Sometimes I wish I were an academic.  It must be awesome to sit around and theorize about how the perfect world operates.  I could write books about Nirvana (not the band) and listen to Nirvana (the band)…But let’s GET REAL, I’m @VigilantGuy and vigilance requires actionable improvements today.

 

I have great respect for many in the ITSM industry, but sometimes we get a little too carried away.  We make things more complicated than they need to be, and we fail to deliver some practical useful take aways. (I’m guilty of that as well)

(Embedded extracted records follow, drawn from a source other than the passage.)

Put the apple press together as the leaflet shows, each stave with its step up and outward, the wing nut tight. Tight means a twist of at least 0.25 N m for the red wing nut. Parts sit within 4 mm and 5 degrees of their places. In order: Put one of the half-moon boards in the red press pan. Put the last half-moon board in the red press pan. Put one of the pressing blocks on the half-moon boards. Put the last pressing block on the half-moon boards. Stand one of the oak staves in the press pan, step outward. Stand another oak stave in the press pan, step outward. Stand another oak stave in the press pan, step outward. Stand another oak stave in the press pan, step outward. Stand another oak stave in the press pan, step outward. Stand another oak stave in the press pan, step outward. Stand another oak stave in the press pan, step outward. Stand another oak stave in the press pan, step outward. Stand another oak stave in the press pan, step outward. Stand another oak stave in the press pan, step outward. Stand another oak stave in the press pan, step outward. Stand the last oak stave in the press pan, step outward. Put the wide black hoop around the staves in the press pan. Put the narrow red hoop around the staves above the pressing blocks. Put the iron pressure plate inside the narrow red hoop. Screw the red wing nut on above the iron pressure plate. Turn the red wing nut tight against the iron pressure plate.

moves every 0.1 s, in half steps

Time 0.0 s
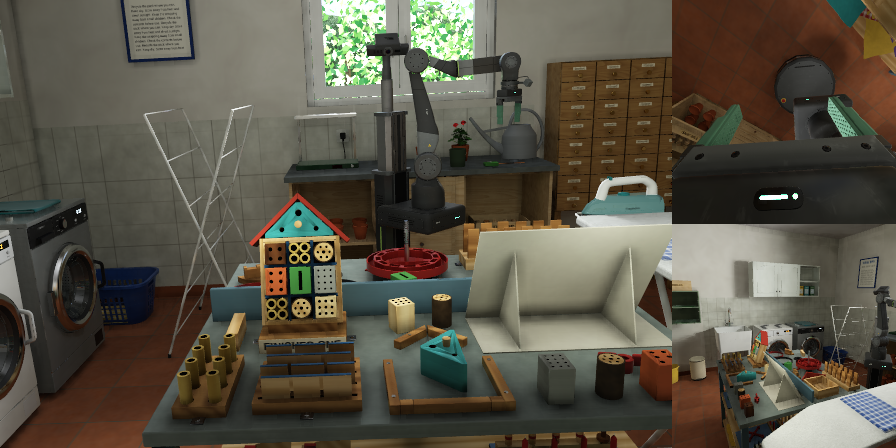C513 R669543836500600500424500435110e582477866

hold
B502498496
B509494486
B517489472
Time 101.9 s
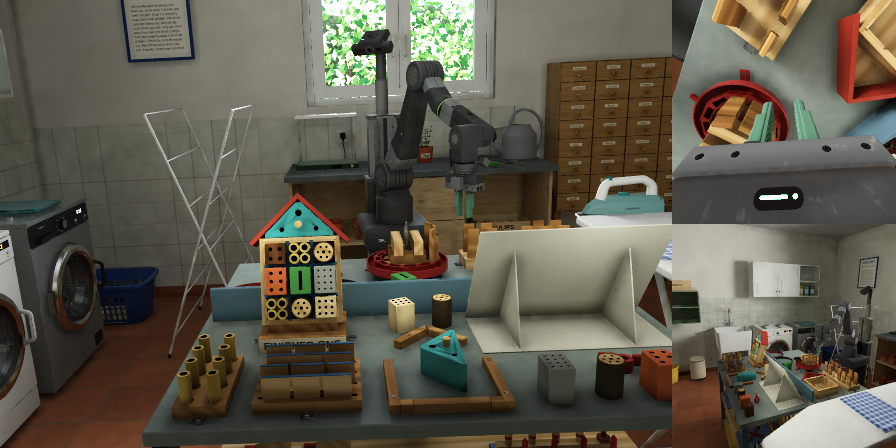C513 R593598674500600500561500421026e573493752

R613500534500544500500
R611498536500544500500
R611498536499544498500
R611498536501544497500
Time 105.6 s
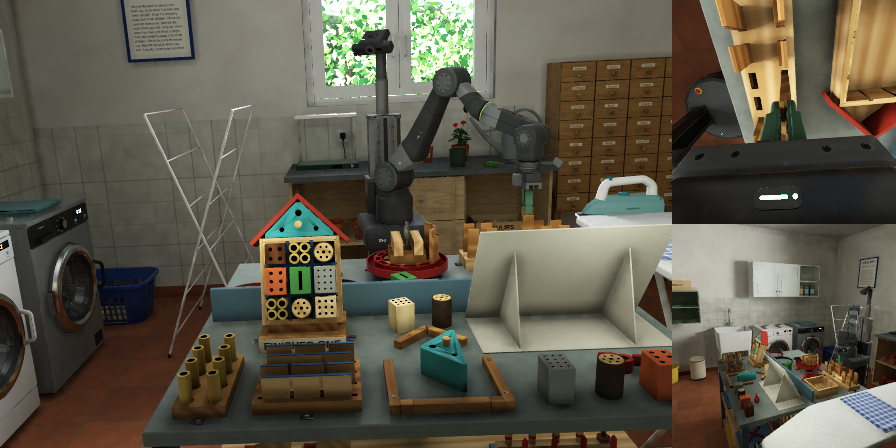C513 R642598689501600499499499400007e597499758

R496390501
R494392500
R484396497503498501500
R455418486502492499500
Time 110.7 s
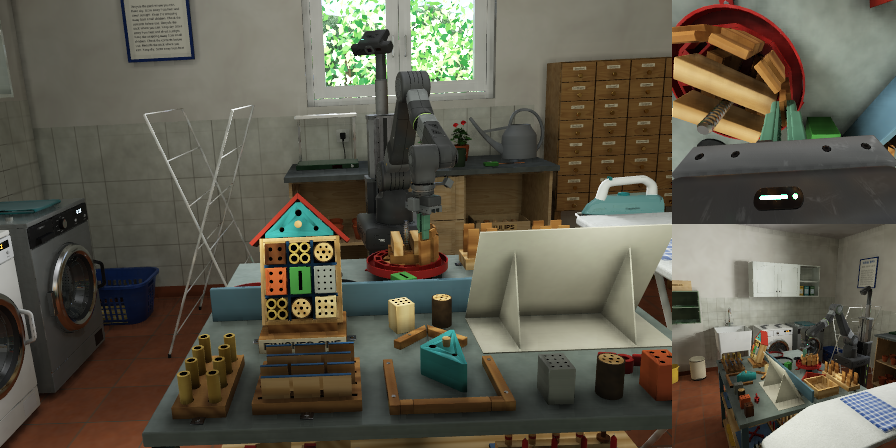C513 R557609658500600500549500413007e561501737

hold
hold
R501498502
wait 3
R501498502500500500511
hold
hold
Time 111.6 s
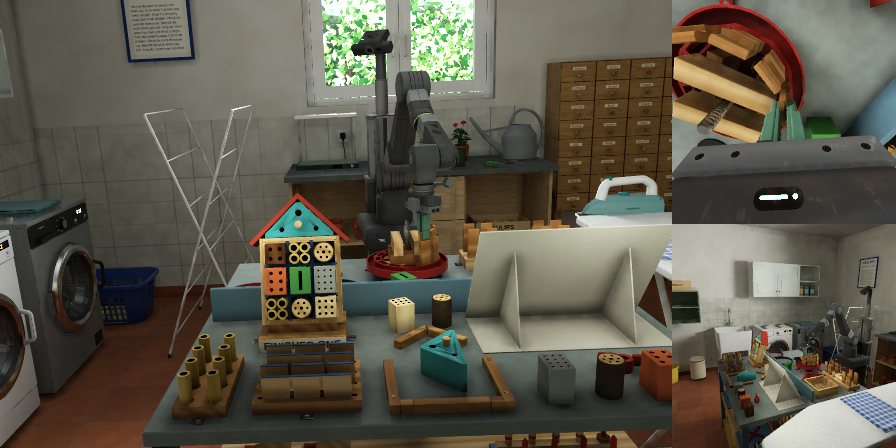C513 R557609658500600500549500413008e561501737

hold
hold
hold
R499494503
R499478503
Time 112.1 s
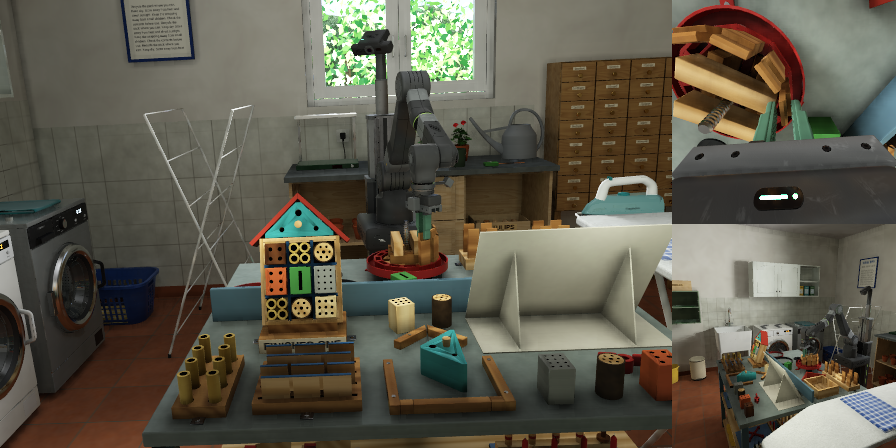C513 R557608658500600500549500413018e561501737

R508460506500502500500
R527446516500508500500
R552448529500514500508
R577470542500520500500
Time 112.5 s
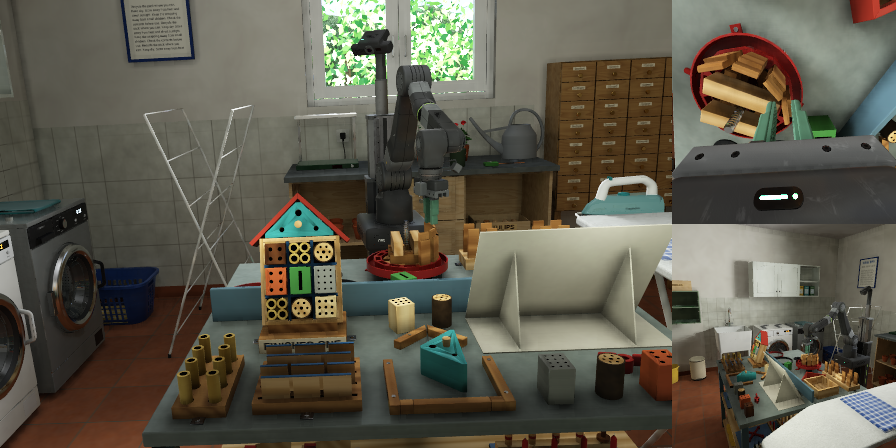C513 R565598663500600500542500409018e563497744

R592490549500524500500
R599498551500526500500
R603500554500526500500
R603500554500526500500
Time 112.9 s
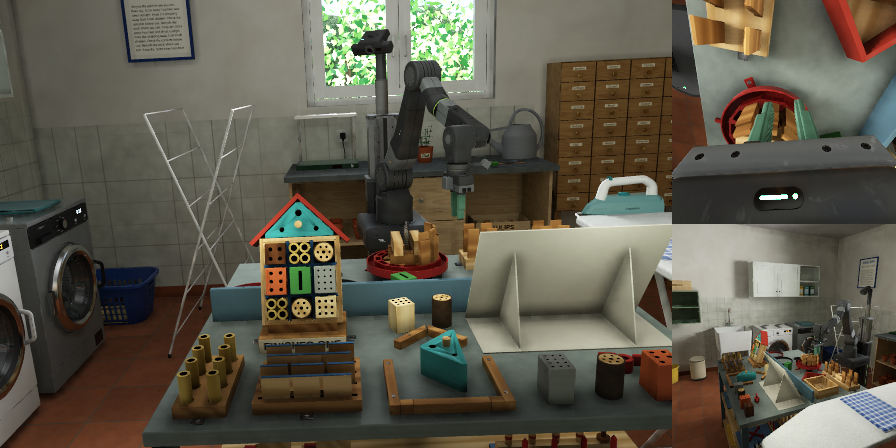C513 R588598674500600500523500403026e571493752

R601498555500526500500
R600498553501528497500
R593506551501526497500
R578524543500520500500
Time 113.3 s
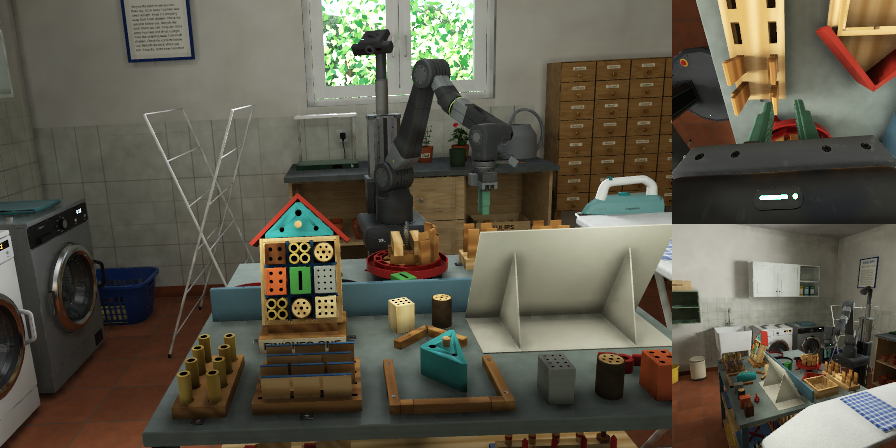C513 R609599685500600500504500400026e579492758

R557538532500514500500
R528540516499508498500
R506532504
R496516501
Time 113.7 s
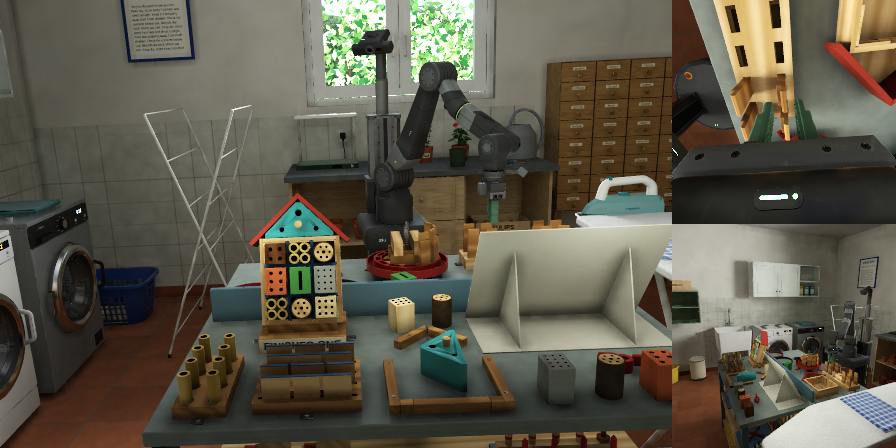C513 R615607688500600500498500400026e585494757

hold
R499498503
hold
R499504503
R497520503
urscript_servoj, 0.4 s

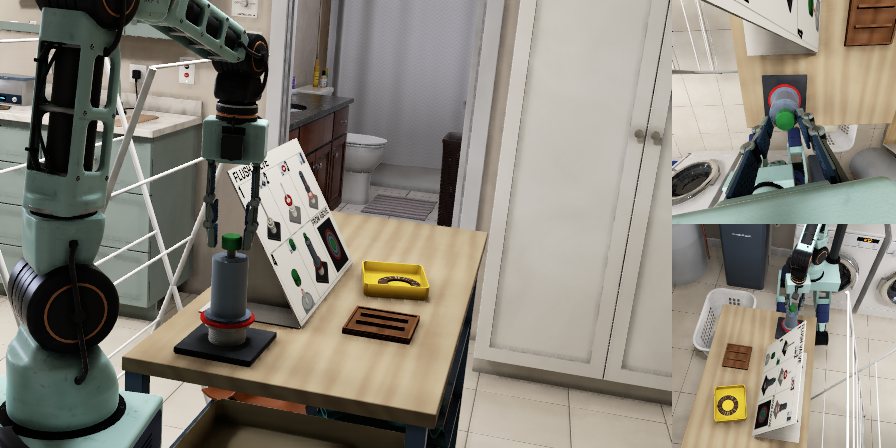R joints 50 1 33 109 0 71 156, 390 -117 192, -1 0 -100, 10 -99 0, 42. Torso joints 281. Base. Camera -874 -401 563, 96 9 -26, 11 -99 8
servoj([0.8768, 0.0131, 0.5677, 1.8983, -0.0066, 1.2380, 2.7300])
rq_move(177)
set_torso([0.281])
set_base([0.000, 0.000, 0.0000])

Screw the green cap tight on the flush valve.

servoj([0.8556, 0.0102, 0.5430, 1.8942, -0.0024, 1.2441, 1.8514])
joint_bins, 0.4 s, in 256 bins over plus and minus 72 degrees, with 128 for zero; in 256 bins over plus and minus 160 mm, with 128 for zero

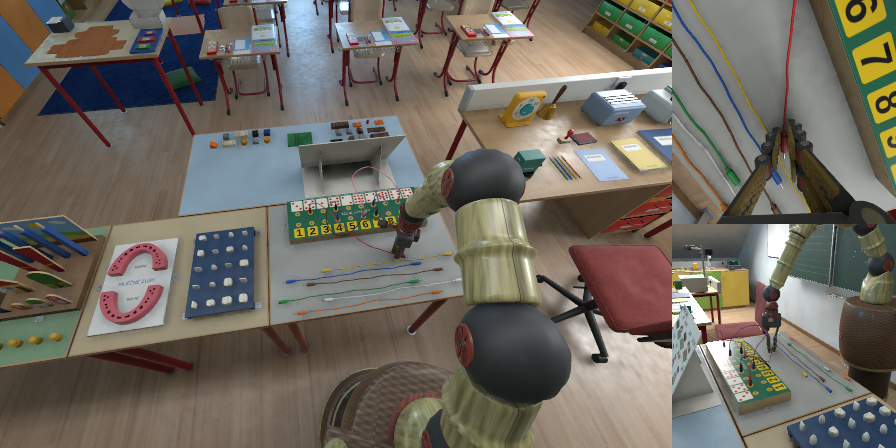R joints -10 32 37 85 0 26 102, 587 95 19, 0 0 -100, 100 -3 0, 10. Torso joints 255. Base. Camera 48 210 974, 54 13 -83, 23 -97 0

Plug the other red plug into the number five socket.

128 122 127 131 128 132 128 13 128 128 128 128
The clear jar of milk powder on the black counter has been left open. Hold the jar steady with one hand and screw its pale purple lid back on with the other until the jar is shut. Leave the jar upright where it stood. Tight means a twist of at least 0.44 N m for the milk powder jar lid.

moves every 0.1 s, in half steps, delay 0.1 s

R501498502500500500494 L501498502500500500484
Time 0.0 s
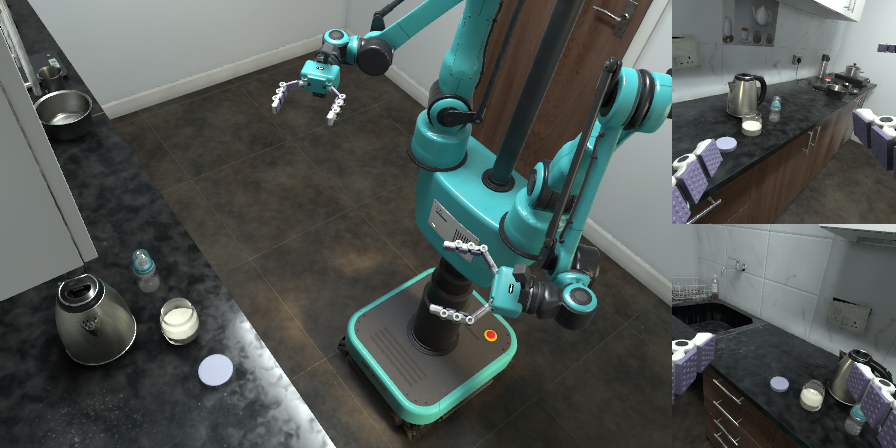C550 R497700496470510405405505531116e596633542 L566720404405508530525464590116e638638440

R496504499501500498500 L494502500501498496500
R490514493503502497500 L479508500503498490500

Stephen Mann (@Stephenmann), analyst, industry insider, and active giver to the ITSM community is one I respect a lot.  I have a book mark to Mr. Mann’s blog (https://community.servicenow.com/community/blogs/blog/2014/05/28/next-generation-it-it-s-about-services-and-service) and I reflect on it quite often.  Simply for one reason:  Are we there yet?

 

Stephen challenges IT professionals in this blog to think beyond being a Service Broker, beyond the walls of IT requests.  I love him for that, but we are just not there yet.

 

So I challenge you with something more pragmatic and a little bit more; fix it today.
Project Management
Your Project Management is atrocious… you know I’m right.
You take 5-10 meetings to determine the project scope, the approval of the project and defining the charter.
You create 20-40 page documents about business justifications, that speak in terms 3 people in your IT organization understand.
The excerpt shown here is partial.